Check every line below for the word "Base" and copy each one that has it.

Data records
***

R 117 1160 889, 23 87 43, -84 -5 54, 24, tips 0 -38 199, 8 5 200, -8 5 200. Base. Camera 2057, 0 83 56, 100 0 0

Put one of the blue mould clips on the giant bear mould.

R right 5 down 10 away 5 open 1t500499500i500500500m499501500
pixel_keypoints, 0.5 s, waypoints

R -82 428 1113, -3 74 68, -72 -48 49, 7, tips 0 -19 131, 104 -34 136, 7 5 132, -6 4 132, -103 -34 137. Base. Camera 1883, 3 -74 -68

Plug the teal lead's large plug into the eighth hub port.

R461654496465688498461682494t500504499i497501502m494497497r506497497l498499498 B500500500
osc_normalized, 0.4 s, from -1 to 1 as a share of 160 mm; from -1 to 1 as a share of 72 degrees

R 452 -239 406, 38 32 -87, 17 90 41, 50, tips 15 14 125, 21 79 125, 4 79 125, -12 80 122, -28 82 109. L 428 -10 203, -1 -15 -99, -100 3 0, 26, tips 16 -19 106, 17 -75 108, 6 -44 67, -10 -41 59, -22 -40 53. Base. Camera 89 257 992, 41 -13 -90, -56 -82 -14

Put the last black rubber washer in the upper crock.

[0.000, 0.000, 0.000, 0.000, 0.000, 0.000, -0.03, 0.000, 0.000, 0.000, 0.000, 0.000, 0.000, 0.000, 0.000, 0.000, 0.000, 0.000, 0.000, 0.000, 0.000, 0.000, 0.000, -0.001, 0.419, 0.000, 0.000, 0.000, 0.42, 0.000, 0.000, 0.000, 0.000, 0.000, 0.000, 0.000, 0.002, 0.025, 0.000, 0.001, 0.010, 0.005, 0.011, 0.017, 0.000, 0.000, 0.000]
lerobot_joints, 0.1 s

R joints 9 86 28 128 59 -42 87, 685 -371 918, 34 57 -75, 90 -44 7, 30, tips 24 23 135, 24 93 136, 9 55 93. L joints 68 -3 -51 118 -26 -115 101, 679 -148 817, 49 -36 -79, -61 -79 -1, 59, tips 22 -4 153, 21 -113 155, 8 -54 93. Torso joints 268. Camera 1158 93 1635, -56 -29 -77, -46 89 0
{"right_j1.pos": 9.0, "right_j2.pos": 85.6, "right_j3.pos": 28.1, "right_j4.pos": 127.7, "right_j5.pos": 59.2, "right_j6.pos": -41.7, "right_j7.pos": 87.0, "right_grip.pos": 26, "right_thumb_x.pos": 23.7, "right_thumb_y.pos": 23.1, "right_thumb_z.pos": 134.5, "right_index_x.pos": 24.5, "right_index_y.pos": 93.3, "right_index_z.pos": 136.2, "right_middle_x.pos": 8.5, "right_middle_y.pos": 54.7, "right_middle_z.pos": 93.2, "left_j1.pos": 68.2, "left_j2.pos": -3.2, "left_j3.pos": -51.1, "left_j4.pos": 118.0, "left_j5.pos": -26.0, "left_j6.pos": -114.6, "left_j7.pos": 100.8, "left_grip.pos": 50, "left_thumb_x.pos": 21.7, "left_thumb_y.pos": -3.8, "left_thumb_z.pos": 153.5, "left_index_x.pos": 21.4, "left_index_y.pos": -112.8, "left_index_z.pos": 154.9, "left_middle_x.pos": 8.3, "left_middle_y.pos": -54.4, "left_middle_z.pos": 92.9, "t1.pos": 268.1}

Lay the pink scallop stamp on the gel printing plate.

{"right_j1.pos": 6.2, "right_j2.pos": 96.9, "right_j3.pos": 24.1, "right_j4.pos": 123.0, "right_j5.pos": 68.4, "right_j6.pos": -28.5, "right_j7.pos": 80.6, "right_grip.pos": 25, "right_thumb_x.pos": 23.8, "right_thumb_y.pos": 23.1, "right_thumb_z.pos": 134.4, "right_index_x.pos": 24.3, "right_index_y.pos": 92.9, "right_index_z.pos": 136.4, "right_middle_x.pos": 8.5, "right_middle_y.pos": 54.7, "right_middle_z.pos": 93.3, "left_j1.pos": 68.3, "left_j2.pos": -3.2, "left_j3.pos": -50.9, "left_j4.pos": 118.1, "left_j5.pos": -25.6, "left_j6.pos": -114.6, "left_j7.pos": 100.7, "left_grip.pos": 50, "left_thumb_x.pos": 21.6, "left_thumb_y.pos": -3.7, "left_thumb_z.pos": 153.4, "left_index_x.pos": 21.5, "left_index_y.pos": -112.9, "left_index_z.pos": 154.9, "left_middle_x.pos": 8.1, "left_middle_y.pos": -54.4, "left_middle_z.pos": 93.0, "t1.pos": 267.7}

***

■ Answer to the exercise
R 117 1160 889, 23 87 43, -84 -5 54, 24, tips 0 -38 199, 8 5 200, -8 5 200. Base. Camera 2057, 0 83 56, 100 0 0
R -82 428 1113, -3 74 68, -72 -48 49, 7, tips 0 -19 131, 104 -34 136, 7 5 132, -6 4 132, -103 -34 137. Base. Camera 1883, 3 -74 -68
R 452 -239 406, 38 32 -87, 17 90 41, 50, tips 15 14 125, 21 79 125, 4 79 125, -12 80 122, -28 82 109. L 428 -10 203, -1 -15 -99, -100 3 0, 26, tips 16 -19 106, 17 -75 108, 6 -44 67, -10 -41 59, -22 -40 53. Base. Camera 89 257 992, 41 -13 -90, -56 -82 -14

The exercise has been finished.